Researchers in America have developed a new method to produce low cost bio-jet fuel for the aviation industry.

A team from the University of Illinois has engineered sugarcane that can produce a sustainable oil called lipidcane, used to make jet fuel or biodiesel. The university released analyses showing 54 acres of it could power a Boeing 747 aircraft for 10 hours.

“We estimate that this biofuel would cost the airline industry $5.31/gallon, which is less than most of the reported prices of renewable jet fuel produced from other oil crops or algae,” explained Deepak Kumar, a postdoctoral researcher at Illinois.

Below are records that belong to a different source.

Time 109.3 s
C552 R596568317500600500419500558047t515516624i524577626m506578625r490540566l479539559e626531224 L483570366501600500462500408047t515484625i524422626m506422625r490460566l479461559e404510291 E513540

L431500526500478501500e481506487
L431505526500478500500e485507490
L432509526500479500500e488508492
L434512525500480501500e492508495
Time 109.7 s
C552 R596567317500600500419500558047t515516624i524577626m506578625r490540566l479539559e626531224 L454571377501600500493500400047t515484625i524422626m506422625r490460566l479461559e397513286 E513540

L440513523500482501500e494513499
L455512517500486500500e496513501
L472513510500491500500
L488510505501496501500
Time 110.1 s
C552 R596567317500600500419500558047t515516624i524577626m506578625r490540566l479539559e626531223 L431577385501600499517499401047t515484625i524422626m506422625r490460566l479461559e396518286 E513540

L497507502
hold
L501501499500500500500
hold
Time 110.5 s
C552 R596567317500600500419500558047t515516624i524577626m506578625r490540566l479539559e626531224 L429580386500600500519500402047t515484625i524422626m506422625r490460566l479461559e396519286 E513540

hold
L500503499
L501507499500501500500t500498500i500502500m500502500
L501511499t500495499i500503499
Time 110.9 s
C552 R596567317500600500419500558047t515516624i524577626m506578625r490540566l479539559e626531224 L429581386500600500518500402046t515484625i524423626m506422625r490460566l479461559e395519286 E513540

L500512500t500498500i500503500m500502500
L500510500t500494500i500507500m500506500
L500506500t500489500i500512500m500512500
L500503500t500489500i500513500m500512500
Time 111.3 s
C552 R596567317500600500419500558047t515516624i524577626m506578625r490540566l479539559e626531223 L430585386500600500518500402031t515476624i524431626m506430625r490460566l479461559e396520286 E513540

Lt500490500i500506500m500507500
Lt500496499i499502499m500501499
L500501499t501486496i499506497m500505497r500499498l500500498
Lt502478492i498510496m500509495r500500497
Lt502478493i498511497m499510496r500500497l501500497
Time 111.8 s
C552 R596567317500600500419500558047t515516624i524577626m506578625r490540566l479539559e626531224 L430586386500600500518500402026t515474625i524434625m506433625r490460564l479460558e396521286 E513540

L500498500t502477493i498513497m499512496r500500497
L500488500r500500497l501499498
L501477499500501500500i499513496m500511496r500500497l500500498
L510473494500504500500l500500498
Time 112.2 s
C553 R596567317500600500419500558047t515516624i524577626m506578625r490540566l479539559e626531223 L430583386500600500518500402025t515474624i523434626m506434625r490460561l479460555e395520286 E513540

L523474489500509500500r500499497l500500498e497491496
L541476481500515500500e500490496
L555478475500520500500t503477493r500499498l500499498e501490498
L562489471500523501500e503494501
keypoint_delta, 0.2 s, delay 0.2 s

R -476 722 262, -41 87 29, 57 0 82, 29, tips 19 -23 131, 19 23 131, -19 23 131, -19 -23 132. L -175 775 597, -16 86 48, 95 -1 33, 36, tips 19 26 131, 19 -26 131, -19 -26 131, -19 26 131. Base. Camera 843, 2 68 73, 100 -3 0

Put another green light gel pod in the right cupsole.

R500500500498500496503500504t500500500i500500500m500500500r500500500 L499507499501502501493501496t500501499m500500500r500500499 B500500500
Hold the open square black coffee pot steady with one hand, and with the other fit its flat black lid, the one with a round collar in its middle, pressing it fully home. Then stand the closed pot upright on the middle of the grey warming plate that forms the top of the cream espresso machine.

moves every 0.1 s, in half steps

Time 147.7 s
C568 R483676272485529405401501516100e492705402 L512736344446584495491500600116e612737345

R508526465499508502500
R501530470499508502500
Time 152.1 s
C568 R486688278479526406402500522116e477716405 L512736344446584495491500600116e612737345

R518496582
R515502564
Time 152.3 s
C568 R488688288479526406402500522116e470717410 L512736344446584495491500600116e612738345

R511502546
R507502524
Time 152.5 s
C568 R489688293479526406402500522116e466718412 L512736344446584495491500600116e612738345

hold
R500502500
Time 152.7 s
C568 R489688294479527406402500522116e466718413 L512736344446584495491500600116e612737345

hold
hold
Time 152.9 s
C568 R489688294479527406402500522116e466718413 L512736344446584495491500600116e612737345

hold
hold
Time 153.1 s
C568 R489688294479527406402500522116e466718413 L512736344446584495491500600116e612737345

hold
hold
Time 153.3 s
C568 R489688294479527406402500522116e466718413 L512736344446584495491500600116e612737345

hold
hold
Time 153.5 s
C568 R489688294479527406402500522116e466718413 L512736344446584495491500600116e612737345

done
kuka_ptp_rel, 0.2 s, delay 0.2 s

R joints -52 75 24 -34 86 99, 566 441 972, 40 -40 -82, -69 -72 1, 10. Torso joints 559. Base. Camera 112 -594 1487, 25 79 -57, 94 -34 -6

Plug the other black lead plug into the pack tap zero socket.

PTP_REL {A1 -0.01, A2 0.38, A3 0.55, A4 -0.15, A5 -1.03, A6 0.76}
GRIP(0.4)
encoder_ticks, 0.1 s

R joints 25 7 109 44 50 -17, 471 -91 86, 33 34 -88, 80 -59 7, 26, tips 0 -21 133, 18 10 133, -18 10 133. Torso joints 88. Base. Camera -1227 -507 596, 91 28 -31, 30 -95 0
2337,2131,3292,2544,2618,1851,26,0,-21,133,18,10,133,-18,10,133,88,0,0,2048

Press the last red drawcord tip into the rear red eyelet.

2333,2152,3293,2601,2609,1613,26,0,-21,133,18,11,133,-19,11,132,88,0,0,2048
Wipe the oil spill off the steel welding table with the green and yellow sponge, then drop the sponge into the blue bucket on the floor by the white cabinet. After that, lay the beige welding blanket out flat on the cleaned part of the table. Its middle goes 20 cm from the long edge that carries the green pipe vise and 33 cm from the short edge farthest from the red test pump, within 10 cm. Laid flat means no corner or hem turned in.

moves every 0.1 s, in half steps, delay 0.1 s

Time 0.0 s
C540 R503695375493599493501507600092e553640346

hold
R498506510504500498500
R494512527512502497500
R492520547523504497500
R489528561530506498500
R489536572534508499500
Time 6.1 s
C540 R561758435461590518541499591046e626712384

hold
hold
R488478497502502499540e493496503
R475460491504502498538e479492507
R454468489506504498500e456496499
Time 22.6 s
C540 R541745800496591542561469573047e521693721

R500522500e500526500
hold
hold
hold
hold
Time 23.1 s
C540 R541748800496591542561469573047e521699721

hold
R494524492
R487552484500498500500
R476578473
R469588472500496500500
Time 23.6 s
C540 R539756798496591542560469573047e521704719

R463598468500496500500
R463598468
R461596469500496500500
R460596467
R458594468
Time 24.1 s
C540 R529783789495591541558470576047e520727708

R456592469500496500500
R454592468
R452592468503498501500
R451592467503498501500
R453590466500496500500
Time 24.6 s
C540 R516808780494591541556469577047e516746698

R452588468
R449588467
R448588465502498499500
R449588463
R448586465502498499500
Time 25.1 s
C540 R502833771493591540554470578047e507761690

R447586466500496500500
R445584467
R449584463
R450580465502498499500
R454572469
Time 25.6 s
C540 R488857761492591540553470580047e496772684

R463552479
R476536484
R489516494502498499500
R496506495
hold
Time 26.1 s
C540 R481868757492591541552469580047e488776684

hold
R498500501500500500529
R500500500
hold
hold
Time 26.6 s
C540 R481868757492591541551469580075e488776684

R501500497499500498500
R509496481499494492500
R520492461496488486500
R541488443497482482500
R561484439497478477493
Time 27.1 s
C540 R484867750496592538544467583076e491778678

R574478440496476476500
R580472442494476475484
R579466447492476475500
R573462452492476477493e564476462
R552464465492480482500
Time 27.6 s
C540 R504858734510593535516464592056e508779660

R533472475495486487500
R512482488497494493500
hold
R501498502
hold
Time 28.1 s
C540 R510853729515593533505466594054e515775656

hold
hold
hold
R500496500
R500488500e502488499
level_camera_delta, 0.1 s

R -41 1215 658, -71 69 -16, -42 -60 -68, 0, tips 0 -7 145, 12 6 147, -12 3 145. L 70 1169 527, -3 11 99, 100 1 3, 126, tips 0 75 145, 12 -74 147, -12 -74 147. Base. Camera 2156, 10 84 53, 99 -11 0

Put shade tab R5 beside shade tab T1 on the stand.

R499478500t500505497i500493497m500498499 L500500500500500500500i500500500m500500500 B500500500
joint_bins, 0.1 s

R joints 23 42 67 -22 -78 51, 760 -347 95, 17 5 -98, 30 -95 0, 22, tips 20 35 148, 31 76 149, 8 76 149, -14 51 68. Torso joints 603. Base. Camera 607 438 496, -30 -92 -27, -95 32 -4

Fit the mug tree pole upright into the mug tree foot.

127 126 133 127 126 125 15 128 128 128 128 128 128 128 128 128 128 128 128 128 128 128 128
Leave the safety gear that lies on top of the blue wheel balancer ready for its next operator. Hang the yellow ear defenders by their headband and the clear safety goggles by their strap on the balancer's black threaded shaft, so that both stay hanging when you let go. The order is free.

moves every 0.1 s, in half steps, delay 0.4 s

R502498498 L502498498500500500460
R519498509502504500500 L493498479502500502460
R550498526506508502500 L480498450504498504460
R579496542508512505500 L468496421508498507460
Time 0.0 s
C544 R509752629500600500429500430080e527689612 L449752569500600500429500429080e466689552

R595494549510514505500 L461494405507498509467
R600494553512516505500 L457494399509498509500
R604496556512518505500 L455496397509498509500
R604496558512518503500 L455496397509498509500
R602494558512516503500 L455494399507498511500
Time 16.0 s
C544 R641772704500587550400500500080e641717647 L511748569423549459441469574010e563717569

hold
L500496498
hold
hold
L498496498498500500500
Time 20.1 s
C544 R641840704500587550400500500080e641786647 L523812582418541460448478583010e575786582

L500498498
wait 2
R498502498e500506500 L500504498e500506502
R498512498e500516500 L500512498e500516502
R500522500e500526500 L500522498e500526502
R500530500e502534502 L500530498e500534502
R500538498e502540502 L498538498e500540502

The PETROSS (Plants Engineered to Replace Oil in Sugarcane and Sorghum) research project – backed by the Advanced Research Projects Agency-Energy (ARPA-E) – has pioneered the breakthrough.

“PETROSS sugarcane is also being engineered to be more cold tolerant, potentially enabling it to be grown on an estimated 23 million acres of marginal land in the Southeastern U.S.,” added PETROSS Director Stephen Long, Gutgsell Endowed Professor of Plant Biology and Crop Sciences at the Carl R. Woese Institute for Genomic Biology at the University of Illinois. “If all of this acreage was used to produce renewable jet fuel from lipid-cane, it could replace about 65% of national jet fuel consumption.”